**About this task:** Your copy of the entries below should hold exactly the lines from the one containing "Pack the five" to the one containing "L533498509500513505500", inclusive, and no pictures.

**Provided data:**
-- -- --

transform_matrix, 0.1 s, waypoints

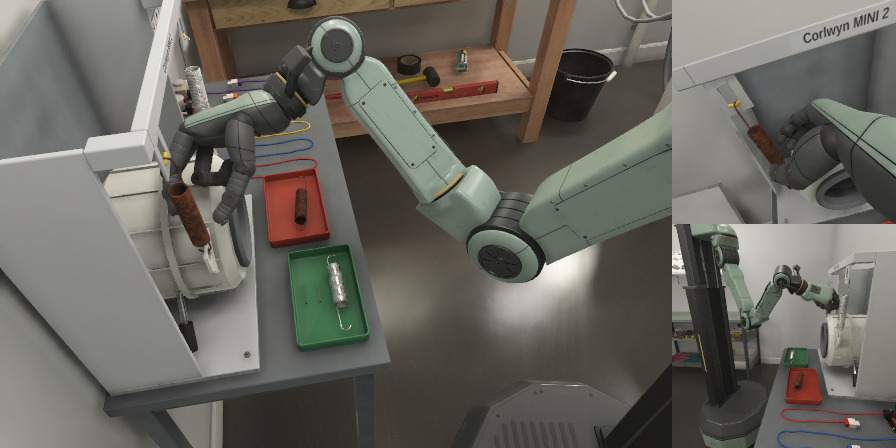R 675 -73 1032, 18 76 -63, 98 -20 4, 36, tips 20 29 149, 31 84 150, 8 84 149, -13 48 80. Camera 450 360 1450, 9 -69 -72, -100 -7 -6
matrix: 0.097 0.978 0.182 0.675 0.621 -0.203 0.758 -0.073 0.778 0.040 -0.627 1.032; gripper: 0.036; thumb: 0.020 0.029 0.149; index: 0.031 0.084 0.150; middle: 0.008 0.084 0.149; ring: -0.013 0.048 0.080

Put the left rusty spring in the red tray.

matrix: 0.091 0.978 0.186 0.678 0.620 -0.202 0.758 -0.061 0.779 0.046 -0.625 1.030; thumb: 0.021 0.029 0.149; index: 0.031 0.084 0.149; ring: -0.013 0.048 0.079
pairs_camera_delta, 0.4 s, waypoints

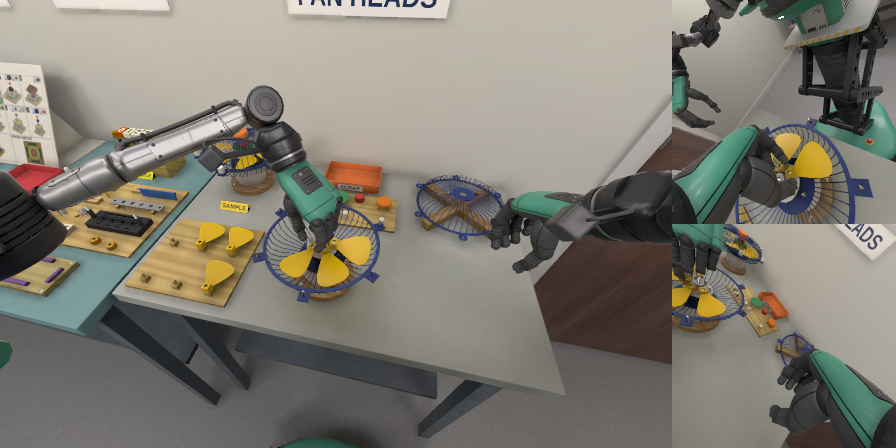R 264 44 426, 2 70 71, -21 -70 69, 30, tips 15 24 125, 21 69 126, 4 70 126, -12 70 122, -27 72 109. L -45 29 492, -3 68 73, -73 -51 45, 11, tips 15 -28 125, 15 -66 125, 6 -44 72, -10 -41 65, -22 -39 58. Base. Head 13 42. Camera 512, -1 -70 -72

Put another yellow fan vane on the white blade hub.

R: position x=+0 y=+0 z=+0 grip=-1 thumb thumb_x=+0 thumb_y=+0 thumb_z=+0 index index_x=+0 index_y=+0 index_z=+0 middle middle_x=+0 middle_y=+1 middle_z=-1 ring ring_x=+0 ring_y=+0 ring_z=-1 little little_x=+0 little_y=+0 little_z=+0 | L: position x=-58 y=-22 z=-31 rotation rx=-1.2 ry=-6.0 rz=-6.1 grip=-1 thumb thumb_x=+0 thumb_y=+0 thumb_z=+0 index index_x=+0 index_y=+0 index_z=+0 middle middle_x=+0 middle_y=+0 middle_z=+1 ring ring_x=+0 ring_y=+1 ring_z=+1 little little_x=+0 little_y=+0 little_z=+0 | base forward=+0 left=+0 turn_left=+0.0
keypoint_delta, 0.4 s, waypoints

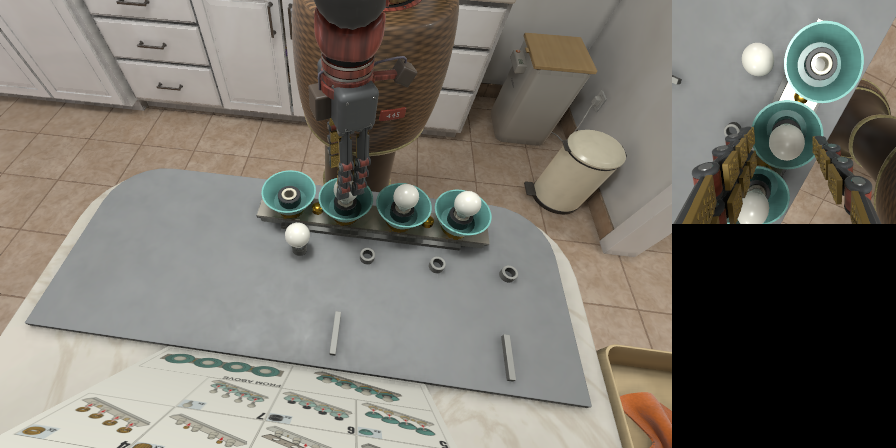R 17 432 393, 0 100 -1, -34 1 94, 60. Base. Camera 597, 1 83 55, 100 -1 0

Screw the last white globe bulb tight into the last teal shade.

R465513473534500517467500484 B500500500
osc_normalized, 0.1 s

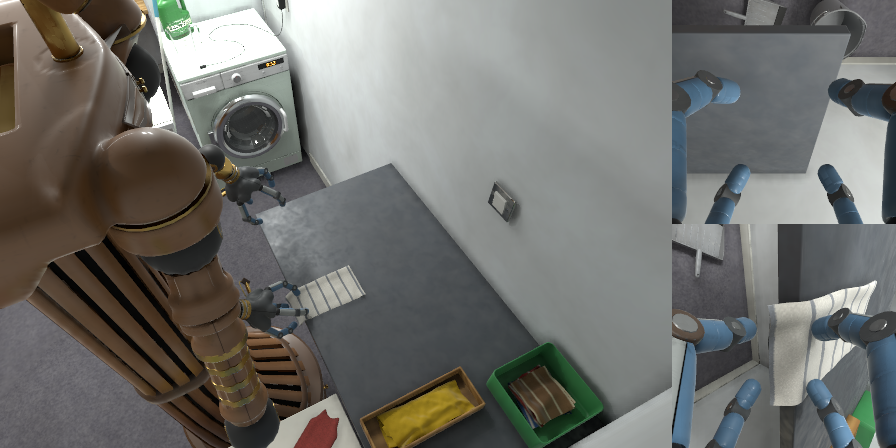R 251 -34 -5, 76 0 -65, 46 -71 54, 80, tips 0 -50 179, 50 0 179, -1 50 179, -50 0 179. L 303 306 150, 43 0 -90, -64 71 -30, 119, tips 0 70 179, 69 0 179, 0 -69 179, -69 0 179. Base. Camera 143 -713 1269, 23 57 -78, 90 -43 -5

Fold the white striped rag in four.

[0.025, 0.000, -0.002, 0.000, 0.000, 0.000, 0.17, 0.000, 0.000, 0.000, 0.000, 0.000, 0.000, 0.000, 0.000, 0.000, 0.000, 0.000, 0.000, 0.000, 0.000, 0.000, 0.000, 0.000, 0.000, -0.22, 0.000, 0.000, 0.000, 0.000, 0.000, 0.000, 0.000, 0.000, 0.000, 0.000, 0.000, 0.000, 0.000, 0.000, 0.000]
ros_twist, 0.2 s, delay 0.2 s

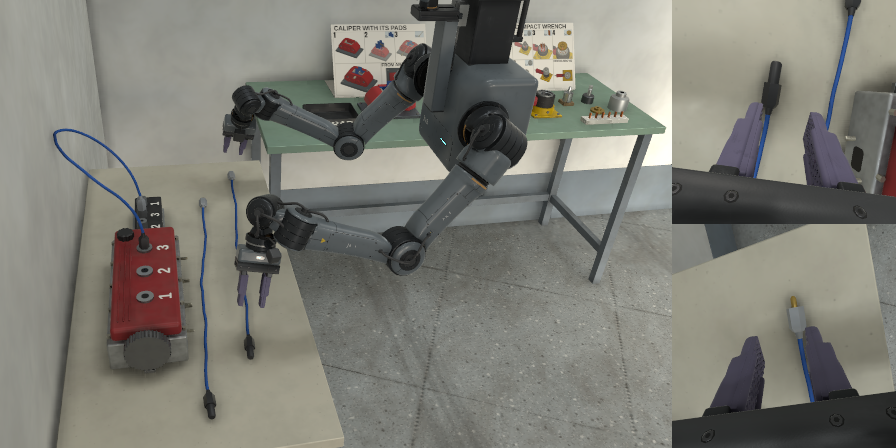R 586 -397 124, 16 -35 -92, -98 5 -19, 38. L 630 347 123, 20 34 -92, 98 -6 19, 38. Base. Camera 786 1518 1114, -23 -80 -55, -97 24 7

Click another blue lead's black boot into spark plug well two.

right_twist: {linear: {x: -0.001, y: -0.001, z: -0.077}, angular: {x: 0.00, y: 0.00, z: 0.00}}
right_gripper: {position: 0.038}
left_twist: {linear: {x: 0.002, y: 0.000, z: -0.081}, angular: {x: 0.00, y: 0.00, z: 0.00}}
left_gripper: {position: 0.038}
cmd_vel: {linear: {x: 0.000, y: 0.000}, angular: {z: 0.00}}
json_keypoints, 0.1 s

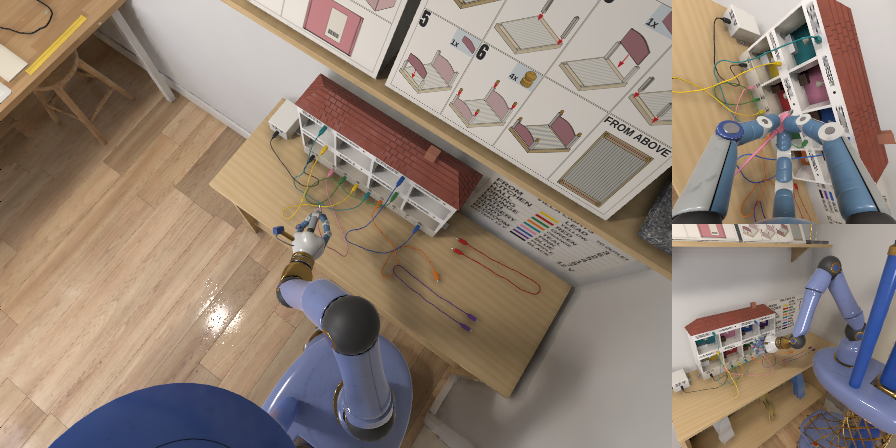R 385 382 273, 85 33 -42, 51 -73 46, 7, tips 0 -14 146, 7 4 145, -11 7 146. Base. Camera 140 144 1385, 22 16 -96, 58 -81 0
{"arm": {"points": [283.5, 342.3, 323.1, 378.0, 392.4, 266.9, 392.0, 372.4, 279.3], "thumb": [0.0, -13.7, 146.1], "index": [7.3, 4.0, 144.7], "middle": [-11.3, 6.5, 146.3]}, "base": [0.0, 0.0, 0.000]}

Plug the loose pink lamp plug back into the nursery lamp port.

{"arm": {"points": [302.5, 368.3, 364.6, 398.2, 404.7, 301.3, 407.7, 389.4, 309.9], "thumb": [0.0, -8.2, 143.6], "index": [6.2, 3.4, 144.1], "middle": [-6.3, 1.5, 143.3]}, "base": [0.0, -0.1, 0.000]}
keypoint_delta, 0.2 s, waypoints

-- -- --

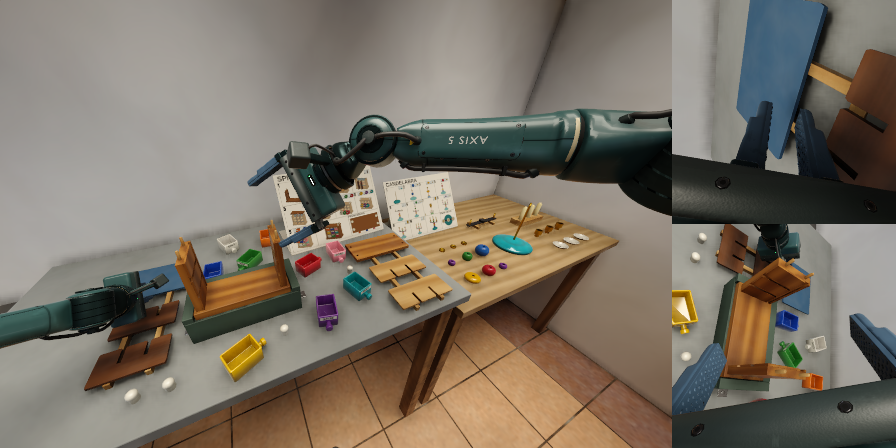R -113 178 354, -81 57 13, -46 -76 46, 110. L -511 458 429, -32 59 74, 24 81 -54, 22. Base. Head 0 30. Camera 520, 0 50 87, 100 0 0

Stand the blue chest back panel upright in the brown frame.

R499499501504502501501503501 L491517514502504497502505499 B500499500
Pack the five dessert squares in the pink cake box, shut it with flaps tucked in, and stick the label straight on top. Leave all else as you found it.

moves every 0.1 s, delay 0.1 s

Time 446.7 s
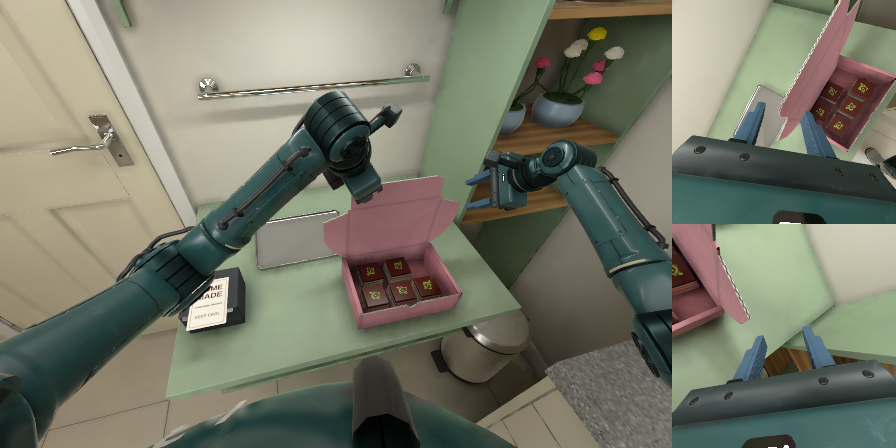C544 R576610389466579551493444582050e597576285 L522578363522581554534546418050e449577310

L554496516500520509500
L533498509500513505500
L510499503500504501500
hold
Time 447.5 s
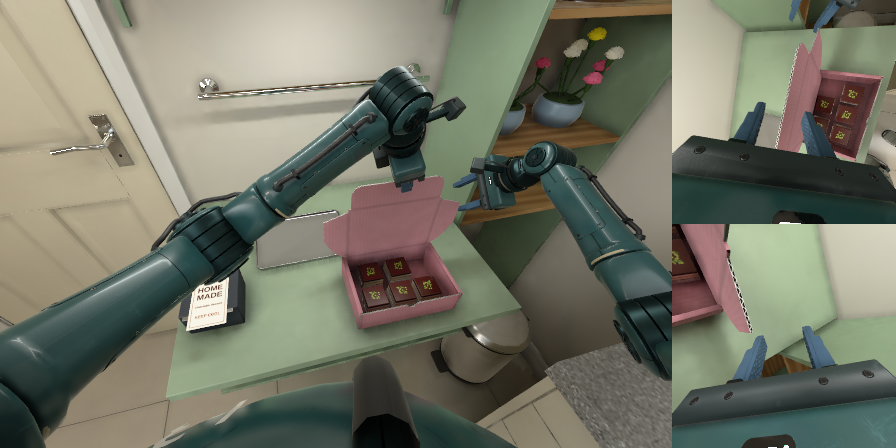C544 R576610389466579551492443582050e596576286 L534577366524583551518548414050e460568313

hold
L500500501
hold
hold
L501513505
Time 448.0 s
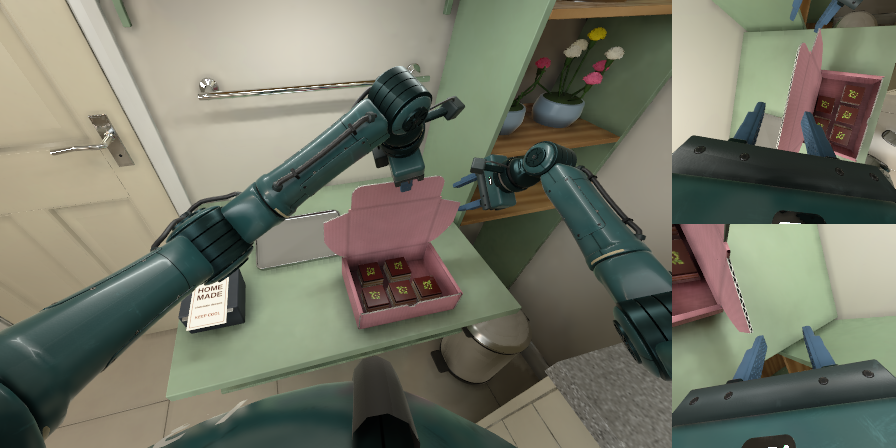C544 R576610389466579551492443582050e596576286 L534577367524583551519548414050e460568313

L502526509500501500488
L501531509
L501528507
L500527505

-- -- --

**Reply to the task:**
Pack the five dessert squares in the pink cake box, shut it with flaps tucked in, and stick the label straight on top. Leave all else as you found it.

moves every 0.1 s, delay 0.1 s

Time 446.7 s
C544 R576610389466579551493444582050e597576285 L522578363522581554534546418050e449577310

L554496516500520509500
L533498509500513505500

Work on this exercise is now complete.